International Mining & Infrastructure Corporation Reports on Convertible Loan Noteholders' Meeting
The amendments proposed by the extraordinary resolution are:
· Extension of the maturity date of the Loan Notes by 5 years to 21 December 2020
· Additional conversion rights for the Loan Noteholders, under which any Loan Noteholder will be able to convert some or all of their Loan Notes, at their discretion, at the end of each six month period during the life of the Loan Notes into ordinary shares in IMIC at an exercise price equal to the volume weighted average price (VWAP), calculated by dividing the total value by the total volume of the IMIC shares traded for the 28 trading days prior to the date of the notice of conversion, subject to anti-dilution adjustments between the time of pricing and issue of new shares to the effect that IMIC shall not issue or allot any equity securities or equity like instrument (including but not limited to the granting of options over shares), the issue or allotment of which would be dilutive, in period between the start of the 28 day period and the date of issue of the new shares
· Requirement that 90 days' irrevocable notice be given for conversion, with the last day to serve the conversion notice to be 90 days prior to the end of the relevant six months period (the periods being each 6 months ending 19 June and 19 December, or next business day, during the extended maturity period with the first period ending on 20 June 2016 and the last period on 21 December 2020)
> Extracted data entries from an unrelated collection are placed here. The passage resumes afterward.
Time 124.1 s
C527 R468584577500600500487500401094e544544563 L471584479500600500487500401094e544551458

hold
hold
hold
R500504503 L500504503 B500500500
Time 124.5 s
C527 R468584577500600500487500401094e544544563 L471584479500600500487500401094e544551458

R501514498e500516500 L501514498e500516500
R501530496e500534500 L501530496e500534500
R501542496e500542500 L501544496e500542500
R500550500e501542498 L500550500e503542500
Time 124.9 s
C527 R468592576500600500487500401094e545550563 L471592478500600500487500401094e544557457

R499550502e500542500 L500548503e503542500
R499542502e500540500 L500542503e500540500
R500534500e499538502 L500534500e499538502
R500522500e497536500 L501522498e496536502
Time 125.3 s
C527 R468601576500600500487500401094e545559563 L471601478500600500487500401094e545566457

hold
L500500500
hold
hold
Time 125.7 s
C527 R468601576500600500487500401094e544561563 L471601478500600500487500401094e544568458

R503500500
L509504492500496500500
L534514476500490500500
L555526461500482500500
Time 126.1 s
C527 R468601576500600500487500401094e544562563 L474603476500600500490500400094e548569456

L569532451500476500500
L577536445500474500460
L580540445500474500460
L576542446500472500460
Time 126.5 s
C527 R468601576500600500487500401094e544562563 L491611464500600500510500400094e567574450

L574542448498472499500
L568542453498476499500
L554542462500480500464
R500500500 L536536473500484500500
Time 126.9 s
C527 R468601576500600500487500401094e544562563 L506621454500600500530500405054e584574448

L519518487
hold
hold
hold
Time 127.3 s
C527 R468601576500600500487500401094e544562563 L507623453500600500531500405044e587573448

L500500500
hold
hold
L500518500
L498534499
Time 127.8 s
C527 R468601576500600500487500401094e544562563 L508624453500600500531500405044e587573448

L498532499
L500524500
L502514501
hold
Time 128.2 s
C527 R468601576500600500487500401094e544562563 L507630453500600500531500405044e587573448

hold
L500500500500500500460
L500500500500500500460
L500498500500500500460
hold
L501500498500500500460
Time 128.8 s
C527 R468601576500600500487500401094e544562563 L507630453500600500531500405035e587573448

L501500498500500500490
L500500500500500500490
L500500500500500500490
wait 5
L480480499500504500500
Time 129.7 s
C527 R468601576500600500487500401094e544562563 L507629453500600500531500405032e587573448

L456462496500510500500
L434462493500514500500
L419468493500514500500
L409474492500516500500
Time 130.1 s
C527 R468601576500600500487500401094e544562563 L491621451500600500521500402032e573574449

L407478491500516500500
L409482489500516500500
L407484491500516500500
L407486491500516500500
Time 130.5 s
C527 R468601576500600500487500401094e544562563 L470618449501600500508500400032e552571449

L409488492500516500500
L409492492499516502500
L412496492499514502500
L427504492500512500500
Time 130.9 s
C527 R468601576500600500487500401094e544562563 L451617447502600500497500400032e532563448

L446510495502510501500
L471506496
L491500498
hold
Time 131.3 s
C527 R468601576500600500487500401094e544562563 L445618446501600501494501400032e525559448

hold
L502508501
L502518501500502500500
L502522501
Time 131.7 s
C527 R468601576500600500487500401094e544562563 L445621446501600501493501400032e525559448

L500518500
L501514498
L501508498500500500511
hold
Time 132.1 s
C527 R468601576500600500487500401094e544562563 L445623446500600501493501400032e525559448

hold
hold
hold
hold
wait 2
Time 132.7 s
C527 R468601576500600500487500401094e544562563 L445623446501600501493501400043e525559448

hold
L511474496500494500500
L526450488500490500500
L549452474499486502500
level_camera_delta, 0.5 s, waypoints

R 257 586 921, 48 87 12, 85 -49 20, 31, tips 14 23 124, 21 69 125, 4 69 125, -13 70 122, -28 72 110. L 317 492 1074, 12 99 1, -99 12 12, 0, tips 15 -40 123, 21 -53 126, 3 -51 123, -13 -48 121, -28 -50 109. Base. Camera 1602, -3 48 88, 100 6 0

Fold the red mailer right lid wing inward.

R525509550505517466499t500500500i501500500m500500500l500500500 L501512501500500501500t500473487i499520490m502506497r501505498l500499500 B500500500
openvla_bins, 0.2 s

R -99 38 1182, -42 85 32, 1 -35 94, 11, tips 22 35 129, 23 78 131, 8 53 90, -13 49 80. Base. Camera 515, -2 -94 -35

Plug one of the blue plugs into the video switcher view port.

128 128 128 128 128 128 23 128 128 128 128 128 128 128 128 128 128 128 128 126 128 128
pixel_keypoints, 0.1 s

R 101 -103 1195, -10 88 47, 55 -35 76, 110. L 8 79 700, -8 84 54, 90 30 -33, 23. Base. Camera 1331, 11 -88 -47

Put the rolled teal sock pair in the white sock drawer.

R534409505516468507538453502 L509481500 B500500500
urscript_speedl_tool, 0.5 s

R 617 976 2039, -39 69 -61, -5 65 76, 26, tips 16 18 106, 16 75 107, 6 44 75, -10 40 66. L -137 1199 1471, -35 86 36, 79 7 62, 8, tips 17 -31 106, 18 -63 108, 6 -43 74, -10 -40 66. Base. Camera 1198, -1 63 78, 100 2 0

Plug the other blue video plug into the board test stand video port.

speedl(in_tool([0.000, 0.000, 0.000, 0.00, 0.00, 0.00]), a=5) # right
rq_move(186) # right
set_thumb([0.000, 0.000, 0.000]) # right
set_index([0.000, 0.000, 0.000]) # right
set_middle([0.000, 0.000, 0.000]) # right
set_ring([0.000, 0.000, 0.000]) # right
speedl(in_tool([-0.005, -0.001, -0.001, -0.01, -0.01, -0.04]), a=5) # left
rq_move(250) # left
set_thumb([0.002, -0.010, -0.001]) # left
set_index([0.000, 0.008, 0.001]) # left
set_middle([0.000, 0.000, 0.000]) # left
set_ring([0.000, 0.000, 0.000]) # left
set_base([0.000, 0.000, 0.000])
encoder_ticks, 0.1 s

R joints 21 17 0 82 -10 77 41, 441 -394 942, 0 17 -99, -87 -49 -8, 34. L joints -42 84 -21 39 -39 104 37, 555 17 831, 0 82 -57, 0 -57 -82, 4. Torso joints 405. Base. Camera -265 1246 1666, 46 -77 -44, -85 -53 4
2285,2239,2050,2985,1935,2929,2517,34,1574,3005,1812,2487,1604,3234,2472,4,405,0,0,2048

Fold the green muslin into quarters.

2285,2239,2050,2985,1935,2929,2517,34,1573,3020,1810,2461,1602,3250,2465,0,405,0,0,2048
· In respect of any Loan Notes upon which a conversion notice has been given, IMIC has the right to exercise a cash call option during the 90 day notice period. Such cash call option shall be in respect of either all or some of the Loan Notes being converted. In the event of only some of the Loan Notes being subject to a cash call, the cash call shall be effected on a pro rata basis. The cash call option shall be for IMIC to call the relevant Loan Notes at a 10% premium to the principal and accrued interest due on the Loan Note at the conversion date, in which case the Loan Notes so called shall not be converted
· In respect of any Loan Notes called by IMIC in this manner, the holders of such Loan Notes shall also receive warrants to subscribe for ordinary shares in IMIC over 10% of the number of shares into which the relevant Loan Notes would have converted. These warrants shall have a 2 year maturity from the conversion date and a strike price equal to 110% of the conversion price which would have applied if the Loan Notes had not been called
· IMIC will be required to obtain and maintain a listing of the shares during the extended maturity period.
The Company has agreed to withdraw and cancel the conversion notice served upon the Loan Noteholders on 6 November 2015, should the extraordinary resolution be approved by 75 per cent. of the votes cast at the Loan Noteholders' meeting which is to be convened on 14 December 2015 at 10.30am at Holiday Inn Leicester, 129 St. Nicholas Circle, Leicester LE1 5LX.